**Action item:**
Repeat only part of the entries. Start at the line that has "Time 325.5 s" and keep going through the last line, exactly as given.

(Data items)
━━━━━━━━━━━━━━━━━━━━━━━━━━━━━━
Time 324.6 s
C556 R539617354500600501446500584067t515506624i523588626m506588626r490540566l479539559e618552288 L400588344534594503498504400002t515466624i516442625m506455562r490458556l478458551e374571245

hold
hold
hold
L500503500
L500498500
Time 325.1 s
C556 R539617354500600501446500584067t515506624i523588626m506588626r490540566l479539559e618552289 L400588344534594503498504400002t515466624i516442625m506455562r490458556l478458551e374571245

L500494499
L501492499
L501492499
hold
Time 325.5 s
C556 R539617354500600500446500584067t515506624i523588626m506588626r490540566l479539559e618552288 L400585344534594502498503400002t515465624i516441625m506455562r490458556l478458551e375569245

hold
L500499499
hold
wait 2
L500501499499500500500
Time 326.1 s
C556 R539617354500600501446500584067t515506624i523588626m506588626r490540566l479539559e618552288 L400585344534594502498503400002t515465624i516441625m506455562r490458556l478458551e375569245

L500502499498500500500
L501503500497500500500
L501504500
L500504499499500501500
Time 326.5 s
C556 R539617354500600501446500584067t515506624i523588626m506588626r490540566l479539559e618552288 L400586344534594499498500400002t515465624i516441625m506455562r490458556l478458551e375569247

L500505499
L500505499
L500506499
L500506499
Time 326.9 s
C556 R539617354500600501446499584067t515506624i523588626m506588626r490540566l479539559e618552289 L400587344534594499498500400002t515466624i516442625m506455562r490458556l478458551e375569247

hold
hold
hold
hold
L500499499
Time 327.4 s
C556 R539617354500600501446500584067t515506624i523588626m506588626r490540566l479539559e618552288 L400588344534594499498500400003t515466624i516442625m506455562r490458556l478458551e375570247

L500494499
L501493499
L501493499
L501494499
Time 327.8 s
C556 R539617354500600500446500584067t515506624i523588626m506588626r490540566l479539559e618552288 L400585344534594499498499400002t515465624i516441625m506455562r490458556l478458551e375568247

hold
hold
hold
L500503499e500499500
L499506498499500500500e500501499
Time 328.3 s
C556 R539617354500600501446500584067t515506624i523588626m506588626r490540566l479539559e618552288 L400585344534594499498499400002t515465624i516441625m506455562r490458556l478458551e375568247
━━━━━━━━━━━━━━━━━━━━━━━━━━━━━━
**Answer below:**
Time 325.5 s
C556 R539617354500600500446500584067t515506624i523588626m506588626r490540566l479539559e618552288 L400585344534594502498503400002t515465624i516441625m506455562r490458556l478458551e375569245

hold
L500499499
hold
wait 2
L500501499499500500500
Time 326.1 s
C556 R539617354500600501446500584067t515506624i523588626m506588626r490540566l479539559e618552288 L400585344534594502498503400002t515465624i516441625m506455562r490458556l478458551e375569245

L500502499498500500500
L501503500497500500500
L501504500
L500504499499500501500
Time 326.5 s
C556 R539617354500600501446500584067t515506624i523588626m506588626r490540566l479539559e618552288 L400586344534594499498500400002t515465624i516441625m506455562r490458556l478458551e375569247

L500505499
L500505499
L500506499
L500506499
Time 326.9 s
C556 R539617354500600501446499584067t515506624i523588626m506588626r490540566l479539559e618552289 L400587344534594499498500400002t515466624i516442625m506455562r490458556l478458551e375569247

hold
hold
hold
hold
L500499499
Time 327.4 s
C556 R539617354500600501446500584067t515506624i523588626m506588626r490540566l479539559e618552288 L400588344534594499498500400003t515466624i516442625m506455562r490458556l478458551e375570247

L500494499
L501493499
L501493499
L501494499
Time 327.8 s
C556 R539617354500600500446500584067t515506624i523588626m506588626r490540566l479539559e618552288 L400585344534594499498499400002t515465624i516441625m506455562r490458556l478458551e375568247

hold
hold
hold
L500503499e500499500
L499506498499500500500e500501499
Time 328.3 s
C556 R539617354500600501446500584067t515506624i523588626m506588626r490540566l479539559e618552288 L400585344534594499498499400002t515465624i516441625m506455562r490458556l478458551e375568247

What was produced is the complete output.